I went to see Elsa. Her brother had gone back to work prematurely because he didn’t want to be a burden for the others. The Barbarian rule was simple: No work, no food. Digging and harrowing the parched soil he had overdone and broken his arm again. It got infected and was now much more painful than before. He was feverish, his arm very hot, swollen and dark red. He was a young and strong man, but without medicine he would get blood poisoning and die. I took her aside. This is bad, I said. His body will keep fighting the infection, but he will die in the end. Because he is strong, it will take longer and cause him more pain. Make it easier for him by helping him die sooner, I said. Come with me to the spring, there is some hemlock growing there. No, no! she cried, I will not kill my brother. I started walking towards the hill. She hesitated, then came running to catch up with me. Walking by my side she wept quietly. Up at the spring I picked some hemlock, put it in her hand and folded her fingers around it. I hugged her and said gently: Be strong. Help him.

She turned without a word and walked back to the village.



Apocalypse 
 The terrible years from 2060 to 2085 AD

The King brought order to the realm. And prosperity for a favoured few. Fear, hunger, and back-breaking work for the rest. The large underclass of slaves served a tiny oligarchy which ran a brutal system of exploitation. They called themselves the “Lords” in order to cover the stench surrounding their origins. They owned the land, the slaves, the mines ... everything. They lived in fortified palaces protected by thousands of soldiers. They elected the Council advising the King. The King was the centre of power and the ultimate authority, governing, adjudicating, administering life and death.

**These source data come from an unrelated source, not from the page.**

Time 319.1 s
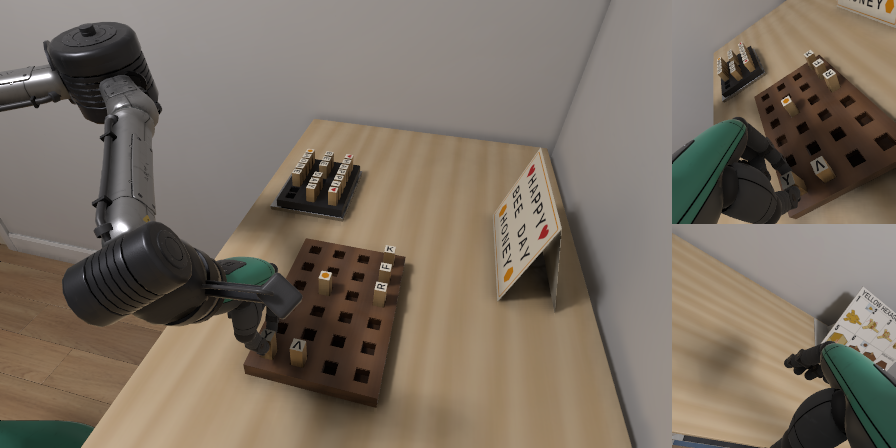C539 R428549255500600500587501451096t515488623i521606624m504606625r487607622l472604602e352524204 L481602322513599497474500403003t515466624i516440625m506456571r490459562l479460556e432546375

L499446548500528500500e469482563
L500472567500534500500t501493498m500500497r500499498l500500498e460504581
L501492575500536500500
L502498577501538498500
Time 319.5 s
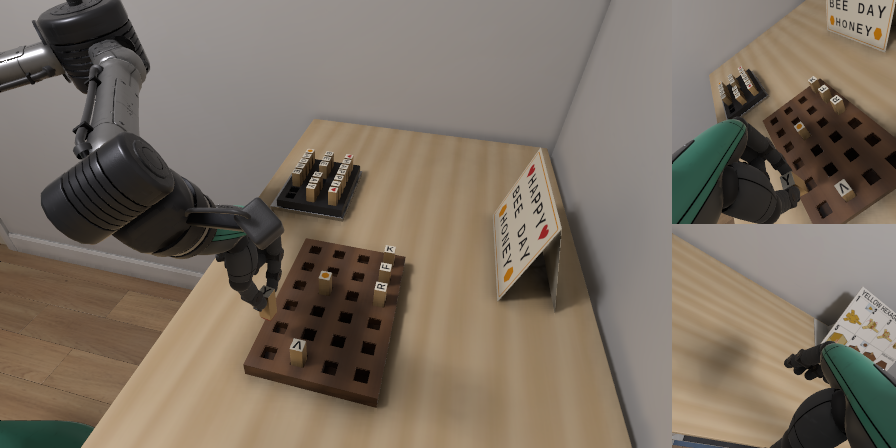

Democracy had been lost and forgotten. This was not a big loss. It had been a sham in most countries around the world anyway. A fig leaf to hide the corruption, violence, and fraud underneath. Many a tyrant was meticulously holding regular “democratic” elections. In the western world it degenerated into a farce, a stage-managed pop event, financed by corporates and other parties with vested interests. It was useful, though: It distracted the populace from the real issues, hiding what was going on and giving them the warm feeling to have had their say.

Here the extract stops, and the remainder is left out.